I want to create a new intarr_t with initial size len, but I've never handled this type of problem with a typedef'ed variable.

My problem is that intarr_create() should allocate the array space and then return a pointer to it if malloc was successful or a pointer to NULL if I failed. How can I fix this?

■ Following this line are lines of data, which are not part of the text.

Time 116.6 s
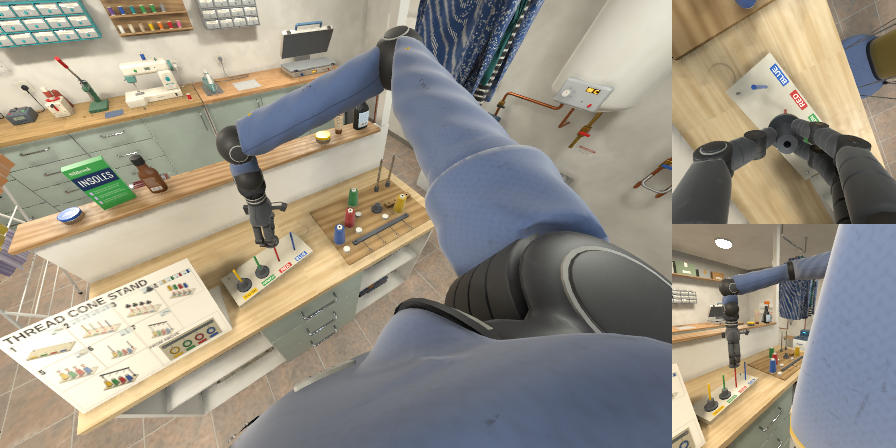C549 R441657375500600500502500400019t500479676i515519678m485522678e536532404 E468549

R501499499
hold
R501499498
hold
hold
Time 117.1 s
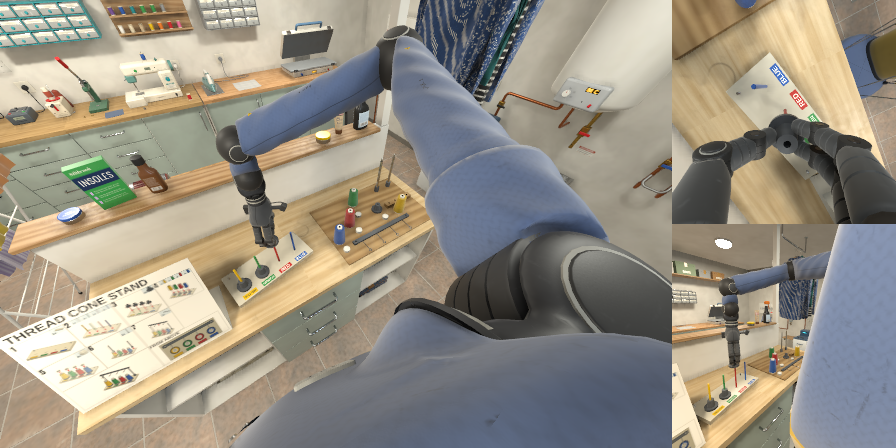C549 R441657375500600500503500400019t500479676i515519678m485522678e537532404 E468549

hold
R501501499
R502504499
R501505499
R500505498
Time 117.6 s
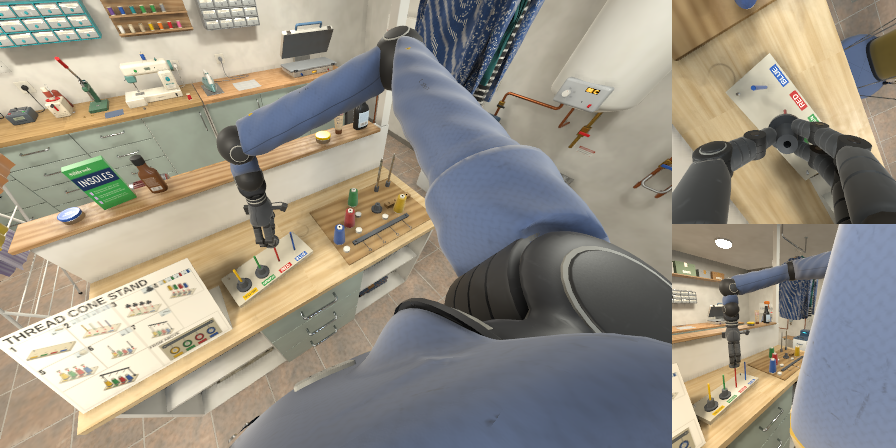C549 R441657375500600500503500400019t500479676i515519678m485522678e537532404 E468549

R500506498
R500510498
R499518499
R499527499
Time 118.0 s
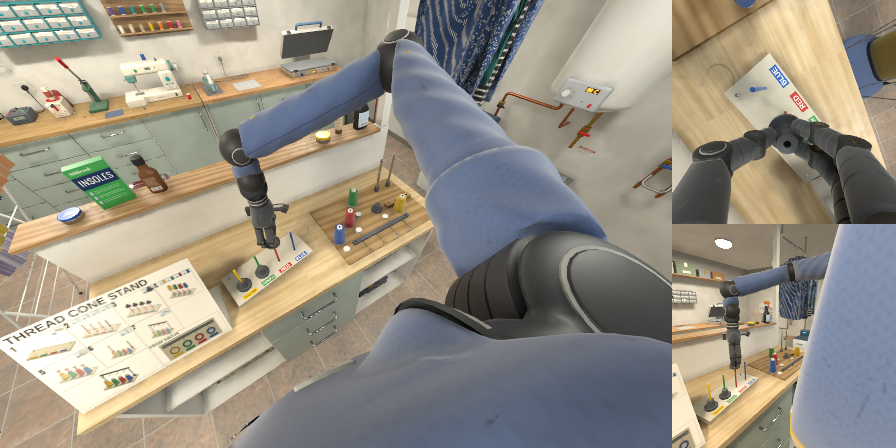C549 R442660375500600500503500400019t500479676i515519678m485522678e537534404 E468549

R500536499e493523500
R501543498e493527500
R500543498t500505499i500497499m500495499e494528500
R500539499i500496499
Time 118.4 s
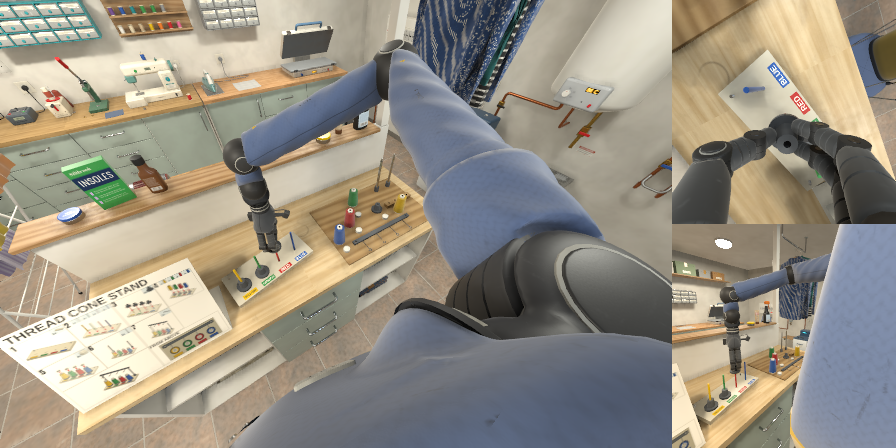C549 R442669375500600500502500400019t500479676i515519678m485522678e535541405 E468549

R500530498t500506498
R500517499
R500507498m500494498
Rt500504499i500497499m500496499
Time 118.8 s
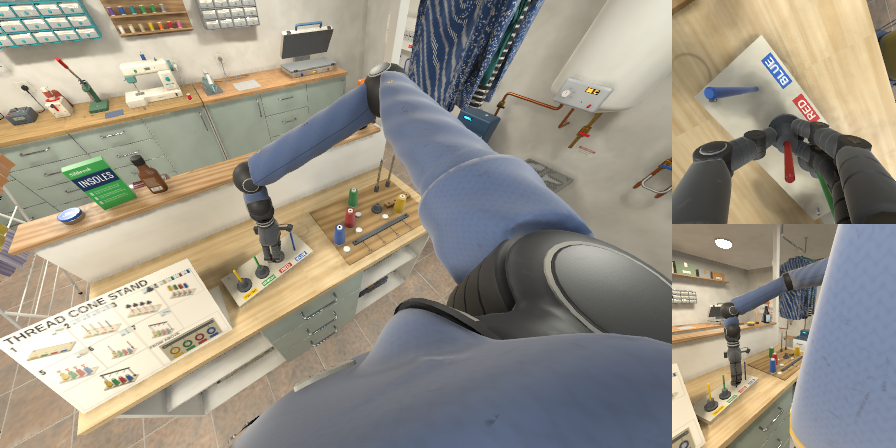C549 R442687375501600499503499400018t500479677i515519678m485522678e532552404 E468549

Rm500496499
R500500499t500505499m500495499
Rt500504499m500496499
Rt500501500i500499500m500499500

Also, why there is a * symbol in the function?

Here's my code:

#include <stdio.h>

typedef struct {
    int* data;
    unsigned int len;
} intarr_t;

intarr_t* intarr_create(unsigned int len) { 
    //intarr_t with initial size len
    intarr_t = (int *) malloc(len); // not working here, can someone explain why?
    if(intarr_t != NULL) {
        return intarr_t;
    } else {
        return NULL;
    }
}

int main() {
    int len = 15;
    int h = intarr_create(len);
    printf("%d\n", h);
    return 0;
}

Note that [`typedef`'ing structs](http://stackoverflow.com/a/4566358/1757964) is one of the worst and most horrid abuses of the C language. If you can avoid using it, please do so. — APerson, Nov 05 '14 at 19:27
You are trying to assign a pointer type to a non-pointer type in your function call in `main`. You may as well just return the result of `malloc` if you are going to return NULL on fail anyway, [and don't cast the result of `malloc`](http://stackoverflow.com/questions/605845/do-i-cast-the-result-of-malloc) — IllusiveBrian, Nov 05 '14 at 19:28
@APerson that's a bit extreme, it has some advantages and few drawbacks — M.M, Nov 05 '14 at 19:51
@MattMcNabb Fair enough; but it causes enough maintainability headaches to be inadvisable in the long run. — APerson, Nov 06 '14 at 00:31
@APerson I disagree based on experience. Namespace pollution problems can be avoided with good naming conventions. Naming a variable the same thing as its tag name is silly. YMMV. — M.M, Nov 06 '14 at 01:51

score 2 · Accepted Answer · answered Nov 05 '14 at 19:28

2

It's not working because you did not give your variable a name. Also, int* and intarr_t are not the same type, so you will get a type mismatch unless you change the cast.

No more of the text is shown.